Understanding and interpreting box plots

Dayem Siddiqui
Feb 18, 2017 · 3 min read

Hi everyone. In this article I am going to discuss everything about box plots. But before we get started you may ask why box plots? Why are they so special? You see, box plot is a very powerful tool that we have for understanding our data. Using box plots we can better understand our data by understanding its distribution, outliers, mean, median and variance. Box plot packs all of this information about our data in a single concise diagram. It allows us to understand the nature of our data at a single glance.

Consider the diagram below:

Image source: (http://web.pdx.edu/~stipakb/download/PA551/boxplot_files/boxplot4.jpg)

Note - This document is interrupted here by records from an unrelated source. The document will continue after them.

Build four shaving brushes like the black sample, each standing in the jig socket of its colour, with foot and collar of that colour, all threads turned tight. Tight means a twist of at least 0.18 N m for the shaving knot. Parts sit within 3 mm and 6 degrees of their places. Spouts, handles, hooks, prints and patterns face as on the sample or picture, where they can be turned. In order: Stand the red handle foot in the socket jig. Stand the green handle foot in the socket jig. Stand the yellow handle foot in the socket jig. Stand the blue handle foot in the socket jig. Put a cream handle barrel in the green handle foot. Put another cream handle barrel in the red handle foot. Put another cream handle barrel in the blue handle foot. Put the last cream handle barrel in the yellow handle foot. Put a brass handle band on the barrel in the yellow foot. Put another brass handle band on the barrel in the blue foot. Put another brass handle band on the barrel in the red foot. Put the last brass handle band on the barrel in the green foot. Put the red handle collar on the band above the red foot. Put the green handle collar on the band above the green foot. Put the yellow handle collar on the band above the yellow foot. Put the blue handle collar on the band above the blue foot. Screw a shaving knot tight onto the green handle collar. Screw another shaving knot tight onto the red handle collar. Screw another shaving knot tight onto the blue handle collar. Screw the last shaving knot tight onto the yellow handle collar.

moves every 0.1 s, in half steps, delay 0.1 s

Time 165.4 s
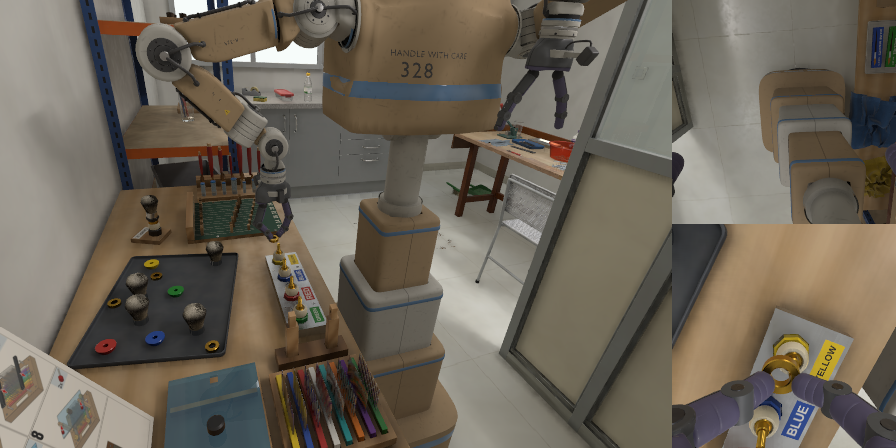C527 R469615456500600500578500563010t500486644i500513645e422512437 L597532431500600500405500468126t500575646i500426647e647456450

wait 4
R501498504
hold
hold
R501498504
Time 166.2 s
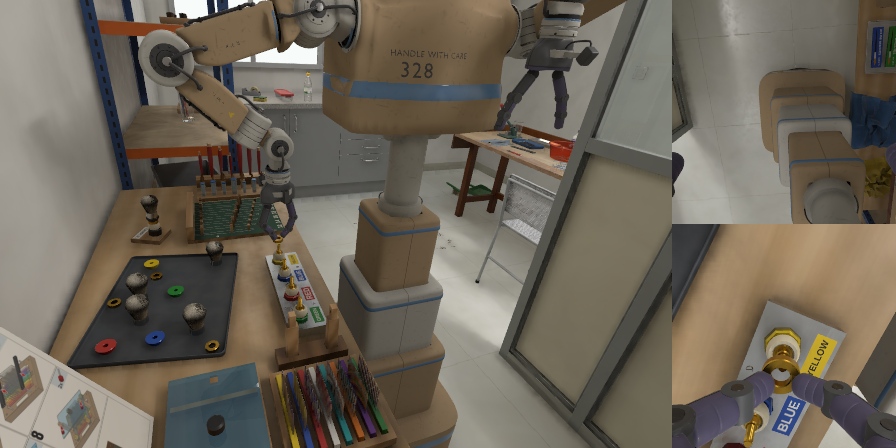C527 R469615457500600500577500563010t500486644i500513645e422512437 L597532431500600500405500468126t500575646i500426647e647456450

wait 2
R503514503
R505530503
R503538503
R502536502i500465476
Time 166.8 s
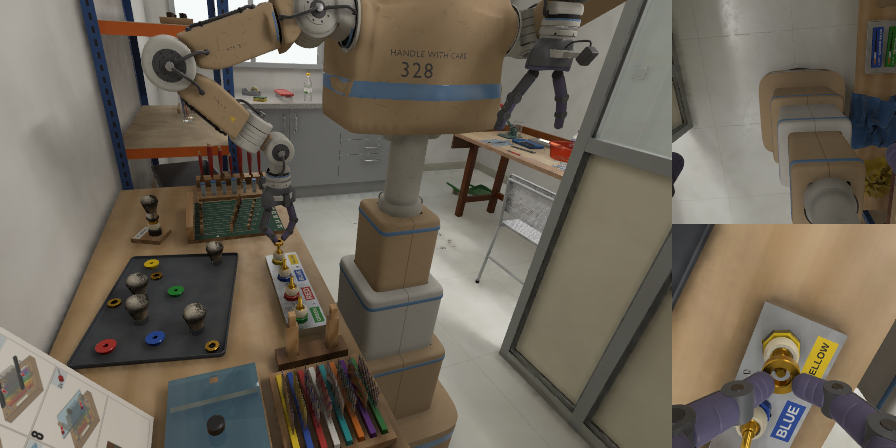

Every box-plot has two parts, a box and whiskers as you can see in the figure above. That’s why it is also sometimes called the box and whiskers plot. The start of the box i.e the lower quartile represents the 25% of our data set. So by looking at the diagram we can instantly conclude that 25% of our data has a value less than 6.2, similarly the end of the box i.e the upper quartile represents 75% of our data. So again from the diagram we can conclude that 75% of our data is less than 8.8. The bold black line in the box represents the median value of our data. In our example the median lies at about 7.8. The difference between the lower quartile and upper quartile is called the inter-quartile range. So basically the entire red box represents the inter-quartile range.

The following diagram will explain the quartiles even further:

Image source (http://www.wellbeingatschool.org.nz/sites/default/files/W@S_boxplot-labels.png)

Now for outliers

Now lets talk about the whiskers of boxplot and how do we visualize outliers in a boxplot. In box plot the whiskers are generally defined as 1.5 times the inter-quartile range. Anything this outside the whiskers is considered as an outlier.

Image source (http://www.itl.nist.gov/div898/handbook/eda/gif/boxplot0.gif)

Identify Skewness

We can also identify the skewness of our data by observing the shape of the box plot. If the box plot is symmetric it means that our data follows a normal distribution. If our box plot is not symmetric it shows that our data is skewed. You can get a better understanding by looking at the diagrams below:

Image source (http://datapigtechnologies.com/blog/wp-content/uploads/2014/11/111714_1527_MethodsofMe7.png)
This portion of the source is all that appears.